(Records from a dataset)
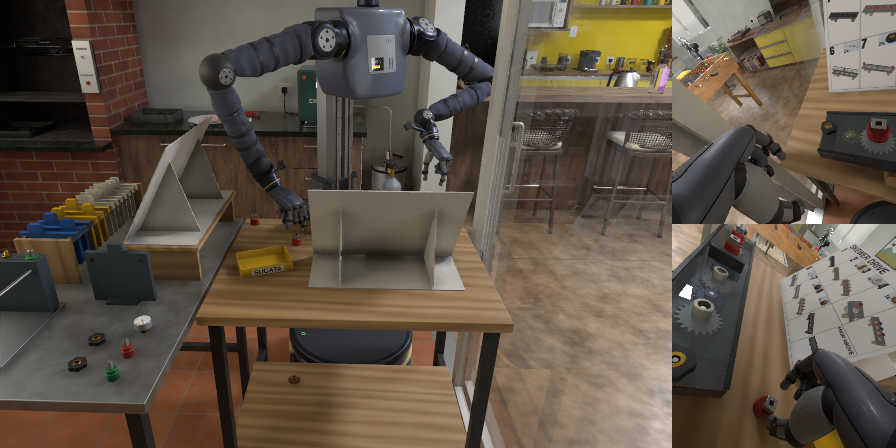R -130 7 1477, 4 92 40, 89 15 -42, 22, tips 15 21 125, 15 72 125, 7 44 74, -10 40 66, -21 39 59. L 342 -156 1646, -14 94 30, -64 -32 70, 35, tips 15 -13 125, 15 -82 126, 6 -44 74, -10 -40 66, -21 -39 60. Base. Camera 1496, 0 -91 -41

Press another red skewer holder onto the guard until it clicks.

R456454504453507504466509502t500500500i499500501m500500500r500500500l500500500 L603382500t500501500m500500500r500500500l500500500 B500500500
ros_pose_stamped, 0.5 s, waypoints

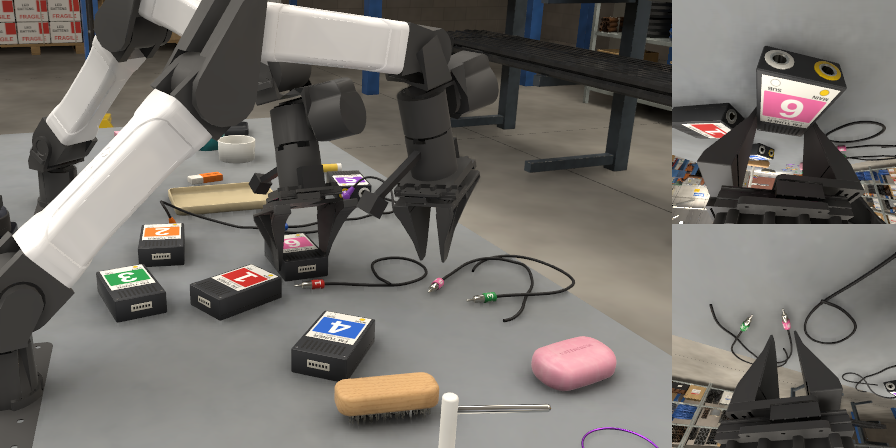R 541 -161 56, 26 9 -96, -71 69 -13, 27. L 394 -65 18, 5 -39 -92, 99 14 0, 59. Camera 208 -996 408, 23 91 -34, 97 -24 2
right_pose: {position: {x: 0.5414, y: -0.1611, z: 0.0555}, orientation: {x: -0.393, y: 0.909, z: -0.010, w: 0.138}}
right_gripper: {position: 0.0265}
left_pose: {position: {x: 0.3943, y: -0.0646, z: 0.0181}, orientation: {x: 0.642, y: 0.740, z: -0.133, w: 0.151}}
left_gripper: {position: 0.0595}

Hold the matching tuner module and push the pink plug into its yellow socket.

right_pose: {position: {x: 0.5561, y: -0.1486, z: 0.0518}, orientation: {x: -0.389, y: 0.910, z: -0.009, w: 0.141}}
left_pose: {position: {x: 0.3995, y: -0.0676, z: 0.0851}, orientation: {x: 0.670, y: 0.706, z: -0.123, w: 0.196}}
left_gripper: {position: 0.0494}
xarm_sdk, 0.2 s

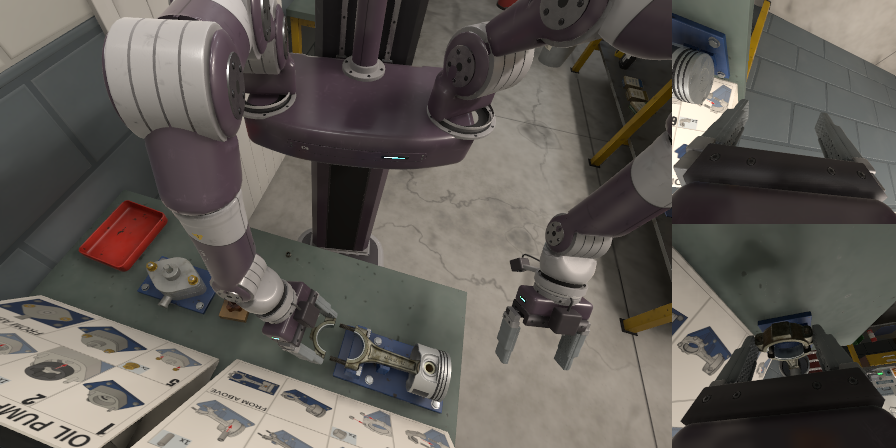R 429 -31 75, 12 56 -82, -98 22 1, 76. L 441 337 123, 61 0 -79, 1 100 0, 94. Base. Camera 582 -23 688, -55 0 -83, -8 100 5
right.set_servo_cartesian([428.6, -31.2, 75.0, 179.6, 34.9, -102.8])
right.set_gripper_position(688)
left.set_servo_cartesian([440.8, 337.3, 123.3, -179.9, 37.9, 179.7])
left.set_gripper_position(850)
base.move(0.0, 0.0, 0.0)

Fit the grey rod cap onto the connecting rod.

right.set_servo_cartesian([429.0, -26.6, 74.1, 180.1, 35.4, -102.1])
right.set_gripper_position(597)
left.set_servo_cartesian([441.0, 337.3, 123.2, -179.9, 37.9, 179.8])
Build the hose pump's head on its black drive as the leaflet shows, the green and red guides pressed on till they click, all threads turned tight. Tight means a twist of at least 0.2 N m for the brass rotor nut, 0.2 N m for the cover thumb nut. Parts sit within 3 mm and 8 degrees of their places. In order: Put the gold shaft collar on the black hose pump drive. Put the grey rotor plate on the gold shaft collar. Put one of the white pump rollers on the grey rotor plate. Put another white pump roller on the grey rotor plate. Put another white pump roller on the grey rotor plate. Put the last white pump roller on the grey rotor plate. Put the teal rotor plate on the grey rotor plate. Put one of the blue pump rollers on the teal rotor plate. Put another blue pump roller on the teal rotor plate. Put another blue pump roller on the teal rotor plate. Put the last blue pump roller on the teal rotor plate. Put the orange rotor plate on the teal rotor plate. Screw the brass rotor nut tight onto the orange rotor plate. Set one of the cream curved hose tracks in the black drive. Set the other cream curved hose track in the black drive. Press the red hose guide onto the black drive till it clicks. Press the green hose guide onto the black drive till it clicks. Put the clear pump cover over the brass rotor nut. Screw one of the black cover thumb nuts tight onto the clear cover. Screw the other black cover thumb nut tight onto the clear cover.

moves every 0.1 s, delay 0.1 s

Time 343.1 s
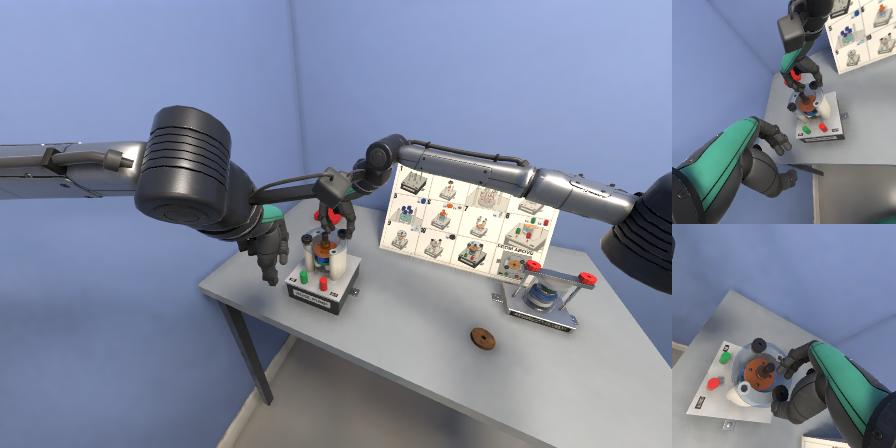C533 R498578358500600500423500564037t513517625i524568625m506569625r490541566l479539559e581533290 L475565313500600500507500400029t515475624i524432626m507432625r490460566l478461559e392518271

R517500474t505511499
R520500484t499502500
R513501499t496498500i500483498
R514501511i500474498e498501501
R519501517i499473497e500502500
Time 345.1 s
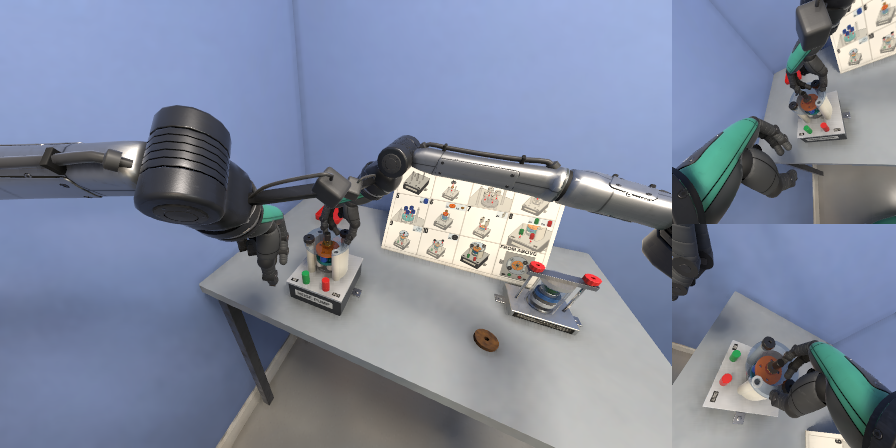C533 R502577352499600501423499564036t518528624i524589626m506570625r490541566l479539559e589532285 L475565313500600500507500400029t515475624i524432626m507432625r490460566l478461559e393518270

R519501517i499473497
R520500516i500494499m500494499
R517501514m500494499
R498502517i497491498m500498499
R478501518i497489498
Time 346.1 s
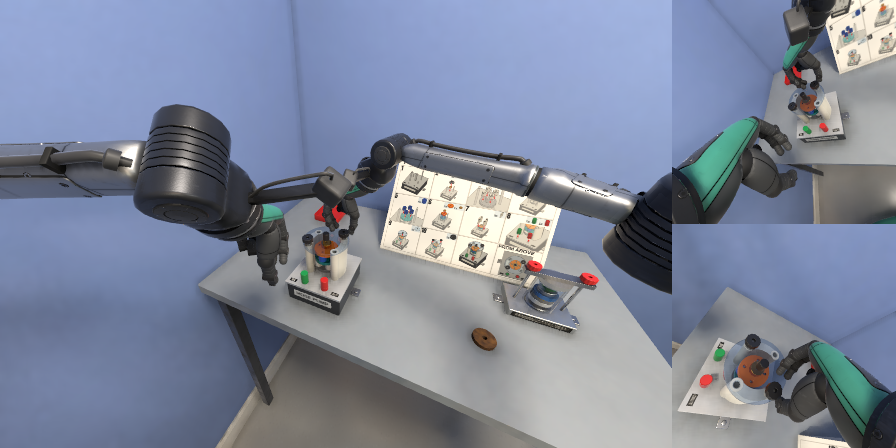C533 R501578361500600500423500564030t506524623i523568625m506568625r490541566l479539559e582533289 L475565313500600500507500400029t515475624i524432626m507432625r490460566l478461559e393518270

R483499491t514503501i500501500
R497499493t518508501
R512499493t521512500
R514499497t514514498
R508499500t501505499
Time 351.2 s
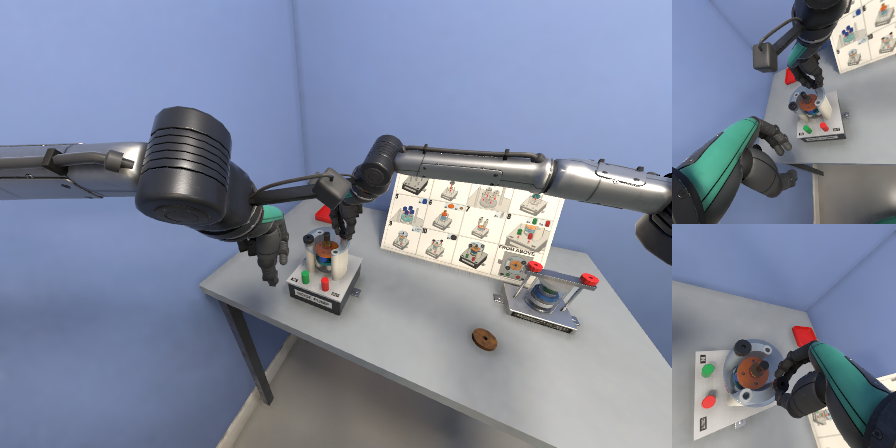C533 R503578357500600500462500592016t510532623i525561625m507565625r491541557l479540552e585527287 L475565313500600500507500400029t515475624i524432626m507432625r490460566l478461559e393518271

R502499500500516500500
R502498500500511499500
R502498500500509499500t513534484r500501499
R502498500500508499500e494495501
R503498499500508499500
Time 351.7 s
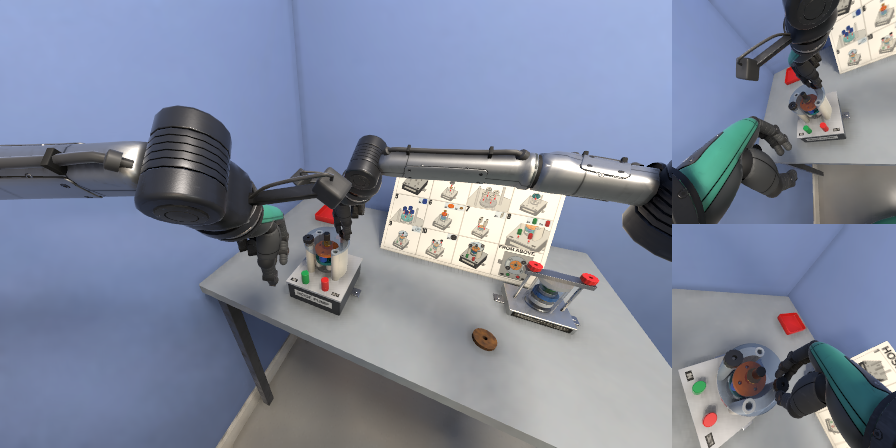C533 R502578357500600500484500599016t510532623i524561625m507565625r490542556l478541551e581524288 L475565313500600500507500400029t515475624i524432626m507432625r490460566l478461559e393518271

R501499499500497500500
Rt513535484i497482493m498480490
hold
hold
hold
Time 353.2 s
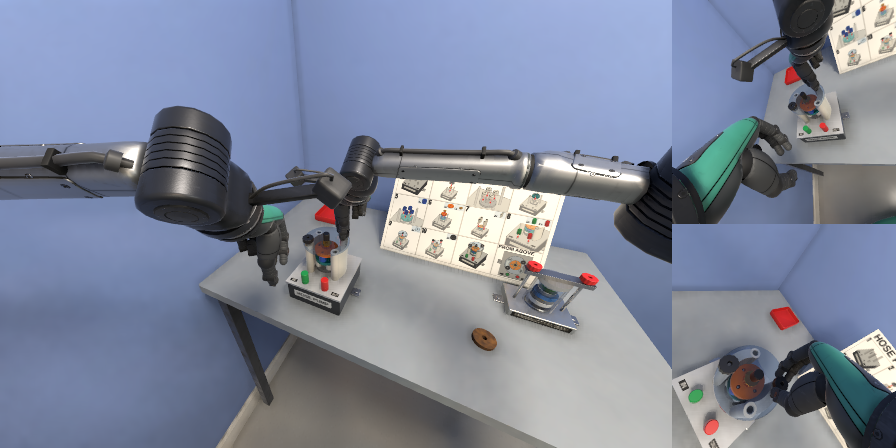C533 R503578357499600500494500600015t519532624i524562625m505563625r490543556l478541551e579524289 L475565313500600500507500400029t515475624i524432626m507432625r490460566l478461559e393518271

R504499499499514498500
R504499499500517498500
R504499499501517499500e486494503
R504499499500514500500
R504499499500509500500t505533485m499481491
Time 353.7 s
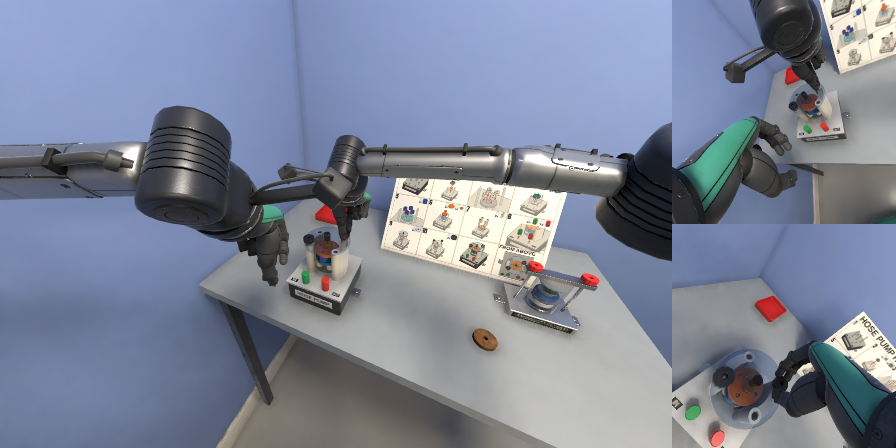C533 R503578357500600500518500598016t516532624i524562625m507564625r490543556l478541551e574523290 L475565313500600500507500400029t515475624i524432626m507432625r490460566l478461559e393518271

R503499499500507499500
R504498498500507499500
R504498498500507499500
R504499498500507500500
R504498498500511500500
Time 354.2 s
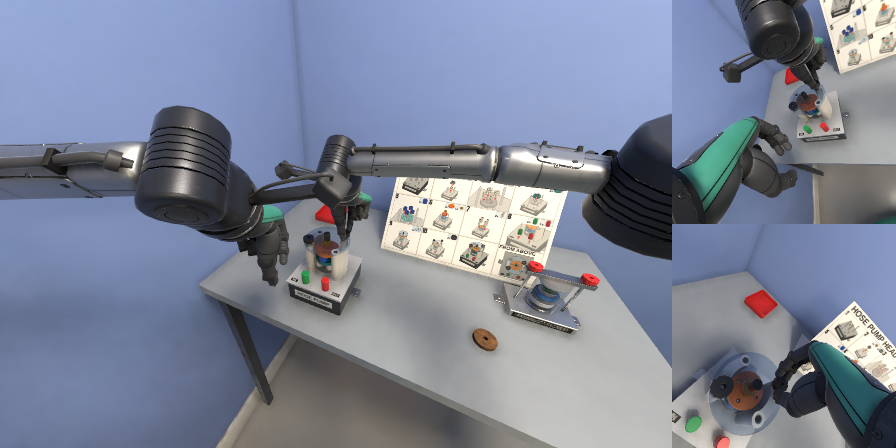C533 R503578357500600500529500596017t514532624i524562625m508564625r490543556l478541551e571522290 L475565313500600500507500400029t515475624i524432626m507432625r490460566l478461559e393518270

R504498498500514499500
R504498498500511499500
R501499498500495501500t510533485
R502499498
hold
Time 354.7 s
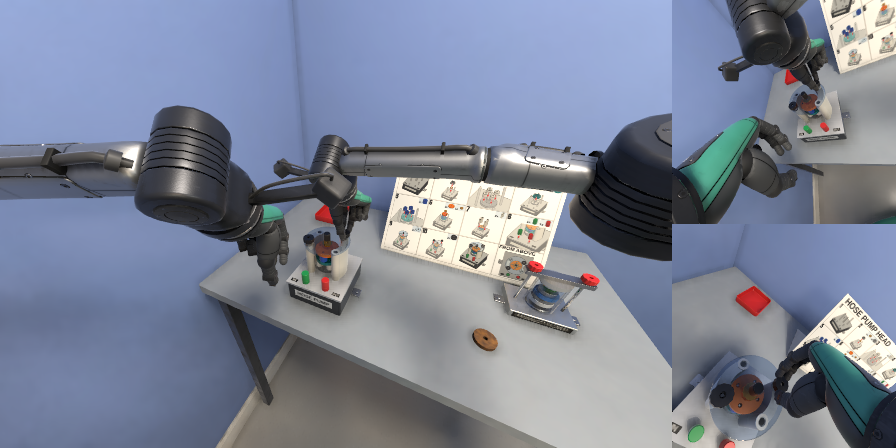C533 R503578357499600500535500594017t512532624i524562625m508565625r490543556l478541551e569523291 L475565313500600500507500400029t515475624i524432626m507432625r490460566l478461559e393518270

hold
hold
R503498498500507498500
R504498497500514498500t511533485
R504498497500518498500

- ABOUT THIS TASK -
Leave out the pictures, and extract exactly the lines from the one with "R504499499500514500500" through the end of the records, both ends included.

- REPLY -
R504499499500514500500
R504499499500509500500t505533485m499481491
Time 353.7 s
C533 R503578357500600500518500598016t516532624i524562625m507564625r490543556l478541551e574523290 L475565313500600500507500400029t515475624i524432626m507432625r490460566l478461559e393518271

R503499499500507499500
R504498498500507499500
R504498498500507499500
R504499498500507500500
R504498498500511500500
Time 354.2 s
C533 R503578357500600500529500596017t514532624i524562625m508564625r490543556l478541551e571522290 L475565313500600500507500400029t515475624i524432626m507432625r490460566l478461559e393518270

R504498498500514499500
R504498498500511499500
R501499498500495501500t510533485
R502499498
hold
Time 354.7 s
C533 R503578357499600500535500594017t512532624i524562625m508565625r490543556l478541551e569523291 L475565313500600500507500400029t515475624i524432626m507432625r490460566l478461559e393518270

hold
hold
R503498498500507498500
R504498497500514498500t511533485
R504498497500518498500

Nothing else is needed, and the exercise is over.